Éditions Urban Comics (22,50 €) – ISBN : 9791026829331
« Aquaman Rebirth T4 : Détroné » par Dan Abnett, Phillip k. Johnson, Max Fiumara et Riccardo Federici.
Éditions Urban Comics (14,50 €) – ISBN : 9791026813712
« Aquaman : la mort du prince » par Jim Aparo et Steve Skeates, David Micjheline,  Don Newton, Mike Grell
Éditions Urban Comics (28 €) - 9791026818748
Ca fait un pincement au coeur de revoir ces vieux Pop Magazines Arédit.
Oui, surtout que cette couverture est particulièrement agréable et attachante. Quel destin ces personnages … quand on voit le nombre d’épisodes qu’ils ont du (parfois) subir…avant de trouver la lumière avec de très bons scénaristes, voire de superbes dessinateurs. Toute la magie de ces publications d’époque, alors balbutiantes, empaquetées dans ces revues à deux sous au papier épais. Rendons hommage à leur créateurs.

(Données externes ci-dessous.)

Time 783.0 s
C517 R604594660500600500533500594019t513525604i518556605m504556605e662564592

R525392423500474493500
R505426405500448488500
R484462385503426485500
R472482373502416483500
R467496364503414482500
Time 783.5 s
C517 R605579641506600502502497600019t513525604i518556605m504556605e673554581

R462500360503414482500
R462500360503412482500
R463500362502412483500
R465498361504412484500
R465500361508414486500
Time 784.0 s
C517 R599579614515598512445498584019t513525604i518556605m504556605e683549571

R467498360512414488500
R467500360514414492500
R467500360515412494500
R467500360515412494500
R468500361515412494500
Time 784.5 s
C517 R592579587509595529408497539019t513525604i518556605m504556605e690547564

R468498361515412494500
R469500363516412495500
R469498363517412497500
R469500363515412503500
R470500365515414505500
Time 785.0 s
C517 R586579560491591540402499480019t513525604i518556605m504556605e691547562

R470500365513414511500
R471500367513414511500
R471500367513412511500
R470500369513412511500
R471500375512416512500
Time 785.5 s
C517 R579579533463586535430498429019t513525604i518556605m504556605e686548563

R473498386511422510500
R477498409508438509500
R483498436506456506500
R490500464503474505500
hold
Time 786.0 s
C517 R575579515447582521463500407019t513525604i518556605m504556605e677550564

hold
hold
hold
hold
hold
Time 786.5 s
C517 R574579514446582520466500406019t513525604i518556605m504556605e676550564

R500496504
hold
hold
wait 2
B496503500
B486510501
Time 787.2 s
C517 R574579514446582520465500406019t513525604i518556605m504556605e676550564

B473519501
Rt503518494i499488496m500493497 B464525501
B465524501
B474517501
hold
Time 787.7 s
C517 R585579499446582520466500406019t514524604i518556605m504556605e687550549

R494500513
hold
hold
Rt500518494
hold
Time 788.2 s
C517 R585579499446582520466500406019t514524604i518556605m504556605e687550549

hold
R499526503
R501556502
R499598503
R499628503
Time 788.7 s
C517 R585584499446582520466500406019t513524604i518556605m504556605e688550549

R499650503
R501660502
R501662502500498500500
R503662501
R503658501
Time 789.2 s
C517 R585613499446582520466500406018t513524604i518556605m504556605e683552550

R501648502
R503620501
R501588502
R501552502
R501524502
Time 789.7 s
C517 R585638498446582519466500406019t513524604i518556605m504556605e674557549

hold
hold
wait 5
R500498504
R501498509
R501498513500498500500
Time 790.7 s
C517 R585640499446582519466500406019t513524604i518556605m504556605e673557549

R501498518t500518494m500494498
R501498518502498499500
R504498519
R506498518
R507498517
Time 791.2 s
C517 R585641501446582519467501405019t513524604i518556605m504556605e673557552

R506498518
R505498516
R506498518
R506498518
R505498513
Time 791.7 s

Superbe article récap, avec en bonus la fameuse couverture « piéta » où un dauphin remplace Mera sur l’édition française Pop. J’avais traduit les premiers tomes du héros chez Urban, et je m’étais bien éclaté, notamment sur la saga de La Fosse. Depuis quelques mois, la traductrice de comics Sarah Grassart a pris le relais sur l’adaptation VF d’Aquaman. Vous pouvez lire son interview ici : http://www.makma.com/2018/11/09/comics-aquaman-sarah-grassart/
Super cette info Edmond. Merci du commentaire et du tuyau de ce site Makma, que je ne connaissais pas. Très intéressant ces interviews de traducteurs (trices).
Au plaisir ! Franck
Un dauphin « Poppy » pour une collection « Pop », c’était plutôt bien vu, non ?
Oups, en fait j’avais mal lu, il s’agit de « Porpy », et pas Popyy, pour le dauphin préféré du roi des mers. Dommage
Marrant… je me demande si je ne m’étais pas fait la même remarque pour Poppy/Porpy (en faisant la même erreur, haha).
Merci ! En tant que traducteur, je trouve justement que c’est un métier méconnu qui mérite qu’on parle de lui. Surtout que tout le monde remarque quand il y a un problème (je suis bien placé pour le savoir), mais que rare sont les gens qui soulignent quand le travail est bien fait, haha !
Voici un exemple de problème que bon nombre de blogueurs ont remarqué : la Gouverneuse dans Walking Dead ! http://www.tourriol.com/2018/11/12/la-gouverneuse-dans-walking-dead/
Oups. Je répondais à la réponse de Franck G sur mon premier commentaire.
Je n’y comprends rien. Vous êtes traducteur officiel de cette série depuis ses débuts, vous mettez Gouverneur…et ce qui apparaît à l’impression est Gouverneuse dans la version Delcourt? D’où vient l’erreur?
Ouais, j’ai eu du mal à y croire aussi quand un pote m’en a parlé. En gros, quelqu’un chez l’éditeur a décidé de changer « madame le gouverneur » en « madame la gouverneuse ». Un rechercher/remplacer a été effectué de façon systématique sur le terme gouverneur/gouverneuse, et il y a eu de la casse. Visiblement, il y a eu un problème de relecture (on ne me propose que rarement de valider les modifs qui sont réalisées sur ma traduction, ce que je regrette). Ce problème sera réparé lors d’une future réédition (mais la nana s’appellera toujours « la Gouverneuse »).